But the power of this attentive gaze goes still further. It has the power to rehumanise the dehumanised. As Weil writes:
The love of our neighbour in all its fullness simply means being able to say to him: “What are you going through?” It is a recognition that the sufferer exists, not only as a unit in a collection, or a specimen from the social category labelled “unfortunate,” but as a man, exactly like us, who was one day stamped with a special mark by affliction.
The experience of suffering and misfortune seems to exile someone from the rest of humanity, to undo them in some essential way that strips them of their humanness. Weil would go on to describe such a state as one of affliction – one she experienced, firsthand, as a factory worker. In a letter known as Spiritual Autobiography, she writes of the exhausting and gruelling nature of the work:
“There I received for ever the mark of a slave, like the branding of the red-hot iron which the Romans put on the foreheads of their most despised slaves.”
Affliction, then, is the person reduced to a “thing” by the experience of suffering and oppression. But here is the transformative power of attention: it is precisely what enables someone to recognise that the afflicted other is a person “exactly like us”.

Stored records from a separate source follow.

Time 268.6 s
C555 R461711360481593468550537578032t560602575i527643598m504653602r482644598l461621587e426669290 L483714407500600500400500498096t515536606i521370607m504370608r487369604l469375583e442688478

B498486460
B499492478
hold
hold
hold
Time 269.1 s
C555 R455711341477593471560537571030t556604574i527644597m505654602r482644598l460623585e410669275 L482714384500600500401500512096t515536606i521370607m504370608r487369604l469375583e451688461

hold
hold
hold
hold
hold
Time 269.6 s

Take, for instance, Weil’s reading of Jesus’ parable of the Good Samaritan, a tale perhaps broadly familiar to some. It describes an act of unexpected and radical compassion by a Samaritan, a social and ethnic outsider to a Jewish man robbed and left for dead.

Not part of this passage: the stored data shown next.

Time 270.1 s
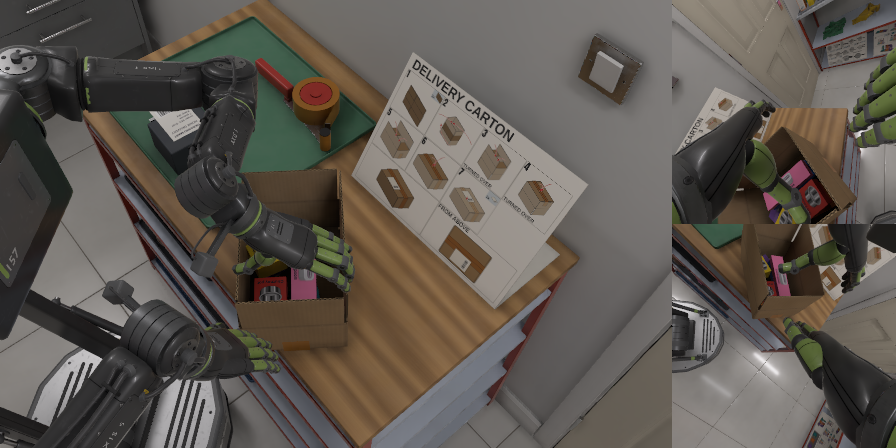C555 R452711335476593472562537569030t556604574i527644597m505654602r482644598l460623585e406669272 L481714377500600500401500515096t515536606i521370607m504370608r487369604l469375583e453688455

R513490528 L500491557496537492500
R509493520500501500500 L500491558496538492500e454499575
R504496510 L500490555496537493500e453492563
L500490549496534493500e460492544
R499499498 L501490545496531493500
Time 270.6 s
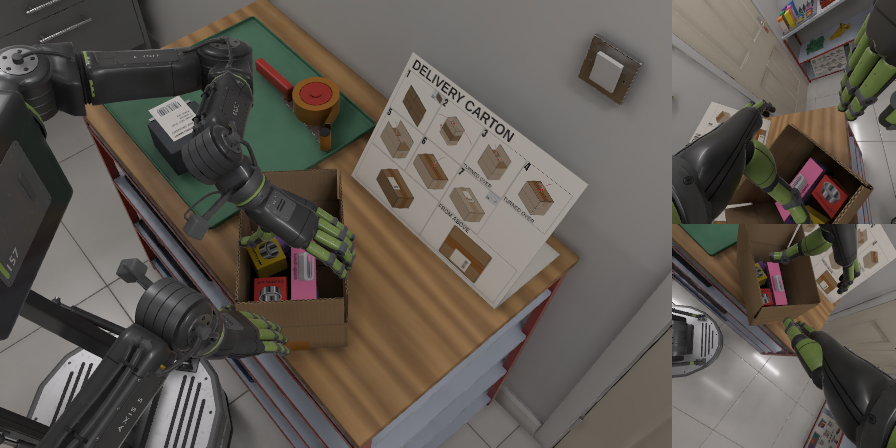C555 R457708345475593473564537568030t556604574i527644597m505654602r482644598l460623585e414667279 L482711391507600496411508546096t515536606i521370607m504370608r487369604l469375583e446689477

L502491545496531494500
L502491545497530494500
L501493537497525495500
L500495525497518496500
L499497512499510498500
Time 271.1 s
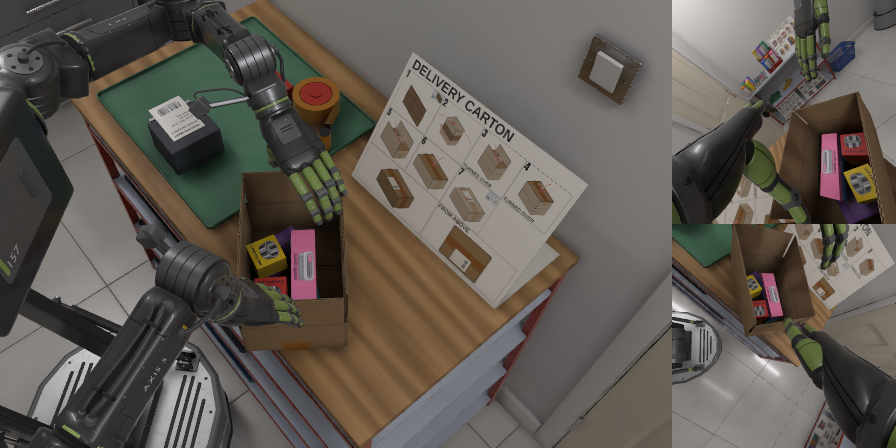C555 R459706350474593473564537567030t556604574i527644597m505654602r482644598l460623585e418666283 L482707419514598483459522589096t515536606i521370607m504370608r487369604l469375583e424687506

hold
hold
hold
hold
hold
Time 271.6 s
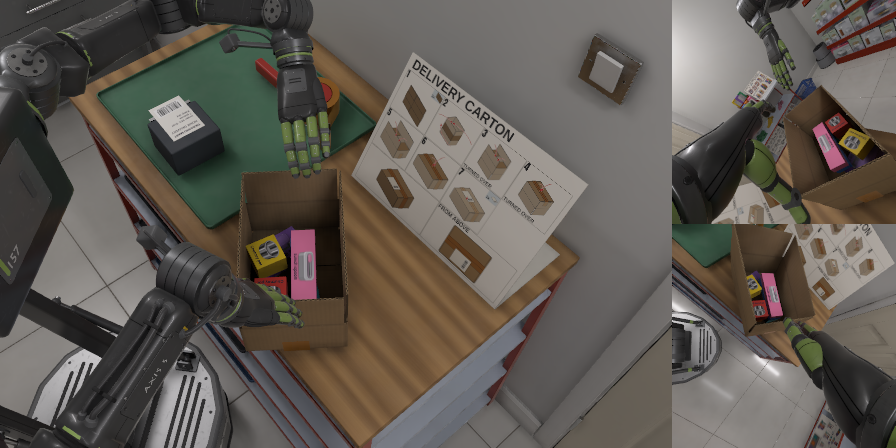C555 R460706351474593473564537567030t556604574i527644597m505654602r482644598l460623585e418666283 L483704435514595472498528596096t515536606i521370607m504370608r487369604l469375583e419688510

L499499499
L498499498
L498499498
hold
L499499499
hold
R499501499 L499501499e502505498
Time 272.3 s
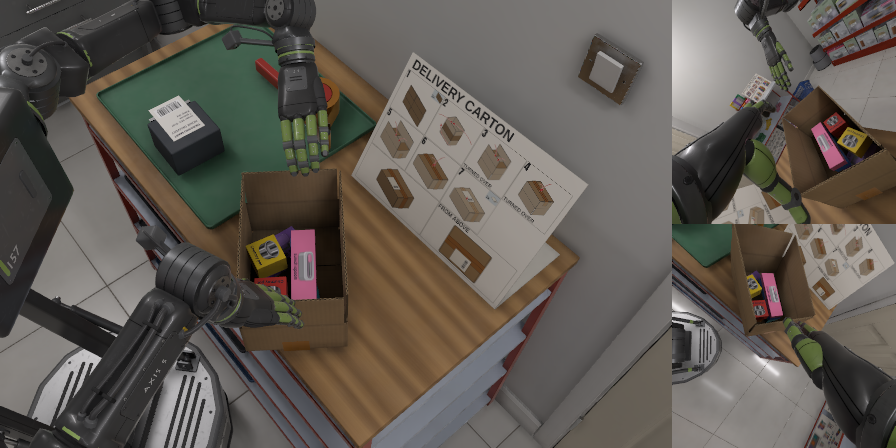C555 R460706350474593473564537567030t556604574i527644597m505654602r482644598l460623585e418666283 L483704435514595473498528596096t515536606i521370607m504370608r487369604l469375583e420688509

Christian commentators often pay close attention to the attentive care the Samaritan shows to the beaten man: for them, the true test of the Samaritan’s neighbourliness. But Weil has a different focus. For her, the critical moral act was the fact that the Samaritan paid attention. He stopped and looked at the man who had become less of man and, nonetheless, gave “his attention all the same to this humanity which is absent”.
Weil calls this an act of “creative attention… [that gives] our attention to what does not exist.” Everything that then follows – the Samaritan pouring oil on the man’s wounds, taking him to a place where he will be cared for, and paying in advance for his keep – is almost beside the point, because it all depended on this first act. To be a neighbour, suggests Weil, is first of all to see.
Perhaps this is why Weil writes that paying attention to the suffering of another “is a very rare and difficult thing; it is almost a miracle; it is a miracle.” Attention, then, enacts a kind of a resurrection because it can bring the almost dead back to life.
The power of paying attention is that it can transform a lump of anonymous, misshapen flesh lying by the side of the road into the other person who is “exactly like us”, the other person who is as real as we are. The person who requires, from us, all the compassion we would wish to be shown if we were set upon by robbers on a lonely road.